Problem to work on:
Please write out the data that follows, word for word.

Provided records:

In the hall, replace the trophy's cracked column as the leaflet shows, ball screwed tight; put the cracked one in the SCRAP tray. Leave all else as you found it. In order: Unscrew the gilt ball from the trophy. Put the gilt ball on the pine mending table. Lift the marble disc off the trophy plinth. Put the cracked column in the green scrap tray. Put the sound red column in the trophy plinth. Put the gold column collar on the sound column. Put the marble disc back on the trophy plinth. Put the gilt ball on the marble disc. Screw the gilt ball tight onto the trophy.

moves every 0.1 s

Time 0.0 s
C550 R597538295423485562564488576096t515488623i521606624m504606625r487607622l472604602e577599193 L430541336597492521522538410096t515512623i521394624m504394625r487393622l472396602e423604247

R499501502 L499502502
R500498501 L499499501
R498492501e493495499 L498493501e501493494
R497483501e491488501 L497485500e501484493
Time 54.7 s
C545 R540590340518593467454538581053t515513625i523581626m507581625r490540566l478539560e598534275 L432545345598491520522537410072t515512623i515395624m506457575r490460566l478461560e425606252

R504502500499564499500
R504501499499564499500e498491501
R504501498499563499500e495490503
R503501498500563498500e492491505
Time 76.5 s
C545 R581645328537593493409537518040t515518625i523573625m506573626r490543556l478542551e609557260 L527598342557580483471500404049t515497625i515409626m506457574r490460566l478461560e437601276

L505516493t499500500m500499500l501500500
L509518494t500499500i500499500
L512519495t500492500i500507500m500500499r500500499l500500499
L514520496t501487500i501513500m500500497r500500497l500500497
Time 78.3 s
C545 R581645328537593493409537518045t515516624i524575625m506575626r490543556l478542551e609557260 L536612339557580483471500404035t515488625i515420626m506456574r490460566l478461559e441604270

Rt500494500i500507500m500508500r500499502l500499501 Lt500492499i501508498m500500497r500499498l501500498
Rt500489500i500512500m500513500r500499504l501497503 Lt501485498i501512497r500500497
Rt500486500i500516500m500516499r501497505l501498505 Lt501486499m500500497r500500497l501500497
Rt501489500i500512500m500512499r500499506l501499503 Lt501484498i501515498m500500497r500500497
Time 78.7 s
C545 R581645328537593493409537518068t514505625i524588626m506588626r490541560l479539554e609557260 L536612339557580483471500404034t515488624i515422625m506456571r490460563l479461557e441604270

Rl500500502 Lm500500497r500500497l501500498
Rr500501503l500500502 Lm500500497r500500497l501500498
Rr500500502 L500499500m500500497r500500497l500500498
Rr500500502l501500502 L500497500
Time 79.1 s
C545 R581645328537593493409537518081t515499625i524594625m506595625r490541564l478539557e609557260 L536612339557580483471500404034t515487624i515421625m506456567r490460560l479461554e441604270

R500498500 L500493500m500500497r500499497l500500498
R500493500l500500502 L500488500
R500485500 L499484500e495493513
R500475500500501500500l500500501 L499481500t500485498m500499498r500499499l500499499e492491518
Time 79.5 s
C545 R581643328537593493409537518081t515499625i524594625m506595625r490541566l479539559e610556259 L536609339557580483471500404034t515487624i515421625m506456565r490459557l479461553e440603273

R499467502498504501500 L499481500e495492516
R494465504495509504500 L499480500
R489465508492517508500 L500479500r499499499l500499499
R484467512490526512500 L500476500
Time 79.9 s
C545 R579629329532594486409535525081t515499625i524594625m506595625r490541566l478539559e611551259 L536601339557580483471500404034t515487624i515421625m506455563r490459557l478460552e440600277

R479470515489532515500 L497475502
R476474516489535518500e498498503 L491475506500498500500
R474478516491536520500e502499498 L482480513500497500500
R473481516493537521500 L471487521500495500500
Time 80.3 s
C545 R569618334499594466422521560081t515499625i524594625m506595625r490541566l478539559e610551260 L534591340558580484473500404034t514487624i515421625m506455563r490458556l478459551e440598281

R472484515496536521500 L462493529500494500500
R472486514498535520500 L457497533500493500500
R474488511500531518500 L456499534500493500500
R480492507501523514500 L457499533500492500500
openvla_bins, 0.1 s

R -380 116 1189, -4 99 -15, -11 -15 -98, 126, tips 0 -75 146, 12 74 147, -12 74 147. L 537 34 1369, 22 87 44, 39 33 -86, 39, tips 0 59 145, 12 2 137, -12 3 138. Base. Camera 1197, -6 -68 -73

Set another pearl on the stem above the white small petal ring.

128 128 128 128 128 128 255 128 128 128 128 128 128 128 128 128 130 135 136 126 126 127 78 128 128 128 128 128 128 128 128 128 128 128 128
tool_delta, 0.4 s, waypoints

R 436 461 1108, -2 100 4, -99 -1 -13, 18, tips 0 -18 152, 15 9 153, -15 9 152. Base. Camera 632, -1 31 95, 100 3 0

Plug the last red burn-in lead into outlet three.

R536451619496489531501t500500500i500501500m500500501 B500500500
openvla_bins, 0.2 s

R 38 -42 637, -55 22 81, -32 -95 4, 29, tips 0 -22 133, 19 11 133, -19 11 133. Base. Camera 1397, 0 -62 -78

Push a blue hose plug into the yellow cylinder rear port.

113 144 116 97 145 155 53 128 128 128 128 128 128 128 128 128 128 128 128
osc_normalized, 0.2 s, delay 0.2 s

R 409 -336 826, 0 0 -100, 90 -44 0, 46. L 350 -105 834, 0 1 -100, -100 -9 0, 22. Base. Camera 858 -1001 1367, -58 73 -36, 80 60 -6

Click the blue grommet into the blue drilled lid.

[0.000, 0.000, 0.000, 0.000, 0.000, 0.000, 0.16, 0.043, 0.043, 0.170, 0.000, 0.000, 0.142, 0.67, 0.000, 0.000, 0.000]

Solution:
In the hall, replace the trophy's cracked column as the leaflet shows, ball screwed tight; put the cracked one in the SCRAP tray. Leave all else as you found it. In order: Unscrew the gilt ball from the trophy. Put the gilt ball on the pine mending table. Lift the marble disc off the trophy plinth. Put the cracked column in the green scrap tray. Put the sound red column in the trophy plinth. Put the gold column collar on the sound column. Put the marble disc back on the trophy plinth. Put the gilt ball on the marble disc. Screw the gilt ball tight onto the trophy.

moves every 0.1 s

Time 0.0 s
C550 R597538295423485562564488576096t515488623i521606624m504606625r487607622l472604602e577599193 L430541336597492521522538410096t515512623i521394624m504394625r487393622l472396602e423604247

R499501502 L499502502
R500498501 L499499501
R498492501e493495499 L498493501e501493494
R497483501e491488501 L497485500e501484493
Time 54.7 s
C545 R540590340518593467454538581053t515513625i523581626m507581625r490540566l478539560e598534275 L432545345598491520522537410072t515512623i515395624m506457575r490460566l478461560e425606252

R504502500499564499500
R504501499499564499500e498491501
R504501498499563499500e495490503
R503501498500563498500e492491505
Time 76.5 s
C545 R581645328537593493409537518040t515518625i523573625m506573626r490543556l478542551e609557260 L527598342557580483471500404049t515497625i515409626m506457574r490460566l478461560e437601276

L505516493t499500500m500499500l501500500
L509518494t500499500i500499500
L512519495t500492500i500507500m500500499r500500499l500500499
L514520496t501487500i501513500m500500497r500500497l500500497
Time 78.3 s
C545 R581645328537593493409537518045t515516624i524575625m506575626r490543556l478542551e609557260 L536612339557580483471500404035t515488625i515420626m506456574r490460566l478461559e441604270

Rt500494500i500507500m500508500r500499502l500499501 Lt500492499i501508498m500500497r500499498l501500498
Rt500489500i500512500m500513500r500499504l501497503 Lt501485498i501512497r500500497
Rt500486500i500516500m500516499r501497505l501498505 Lt501486499m500500497r500500497l501500497
Rt501489500i500512500m500512499r500499506l501499503 Lt501484498i501515498m500500497r500500497
Time 78.7 s
C545 R581645328537593493409537518068t514505625i524588626m506588626r490541560l479539554e609557260 L536612339557580483471500404034t515488624i515422625m506456571r490460563l479461557e441604270

Rl500500502 Lm500500497r500500497l501500498
Rr500501503l500500502 Lm500500497r500500497l501500498
Rr500500502 L500499500m500500497r500500497l500500498
Rr500500502l501500502 L500497500
Time 79.1 s
C545 R581645328537593493409537518081t515499625i524594625m506595625r490541564l478539557e609557260 L536612339557580483471500404034t515487624i515421625m506456567r490460560l479461554e441604270

R500498500 L500493500m500500497r500499497l500500498
R500493500l500500502 L500488500
R500485500 L499484500e495493513
R500475500500501500500l500500501 L499481500t500485498m500499498r500499499l500499499e492491518
Time 79.5 s
C545 R581643328537593493409537518081t515499625i524594625m506595625r490541566l479539559e610556259 L536609339557580483471500404034t515487624i515421625m506456565r490459557l479461553e440603273

R499467502498504501500 L499481500e495492516
R494465504495509504500 L499480500
R489465508492517508500 L500479500r499499499l500499499
R484467512490526512500 L500476500
Time 79.9 s
C545 R579629329532594486409535525081t515499625i524594625m506595625r490541566l478539559e611551259 L536601339557580483471500404034t515487624i515421625m506455563r490459557l478460552e440600277

R479470515489532515500 L497475502
R476474516489535518500e498498503 L491475506500498500500
R474478516491536520500e502499498 L482480513500497500500
R473481516493537521500 L471487521500495500500
Time 80.3 s
C545 R569618334499594466422521560081t515499625i524594625m506595625r490541566l478539559e610551260 L534591340558580484473500404034t514487624i515421625m506455563r490458556l478459551e440598281

R472484515496536521500 L462493529500494500500
R472486514498535520500 L457497533500493500500
R474488511500531518500 L456499534500493500500
R480492507501523514500 L457499533500492500500
openvla_bins, 0.1 s

R -380 116 1189, -4 99 -15, -11 -15 -98, 126, tips 0 -75 146, 12 74 147, -12 74 147. L 537 34 1369, 22 87 44, 39 33 -86, 39, tips 0 59 145, 12 2 137, -12 3 138. Base. Camera 1197, -6 -68 -73

Set another pearl on the stem above the white small petal ring.

128 128 128 128 128 128 255 128 128 128 128 128 128 128 128 128 130 135 136 126 126 127 78 128 128 128 128 128 128 128 128 128 128 128 128
tool_delta, 0.4 s, waypoints

R 436 461 1108, -2 100 4, -99 -1 -13, 18, tips 0 -18 152, 15 9 153, -15 9 152. Base. Camera 632, -1 31 95, 100 3 0

Plug the last red burn-in lead into outlet three.

R536451619496489531501t500500500i500501500m500500501 B500500500
openvla_bins, 0.2 s

R 38 -42 637, -55 22 81, -32 -95 4, 29, tips 0 -22 133, 19 11 133, -19 11 133. Base. Camera 1397, 0 -62 -78

Push a blue hose plug into the yellow cylinder rear port.

113 144 116 97 145 155 53 128 128 128 128 128 128 128 128 128 128 128 128
osc_normalized, 0.2 s, delay 0.2 s

R 409 -336 826, 0 0 -100, 90 -44 0, 46. L 350 -105 834, 0 1 -100, -100 -9 0, 22. Base. Camera 858 -1001 1367, -58 73 -36, 80 60 -6

Click the blue grommet into the blue drilled lid.

[0.000, 0.000, 0.000, 0.000, 0.000, 0.000, 0.16, 0.043, 0.043, 0.170, 0.000, 0.000, 0.142, 0.67, 0.000, 0.000, 0.000]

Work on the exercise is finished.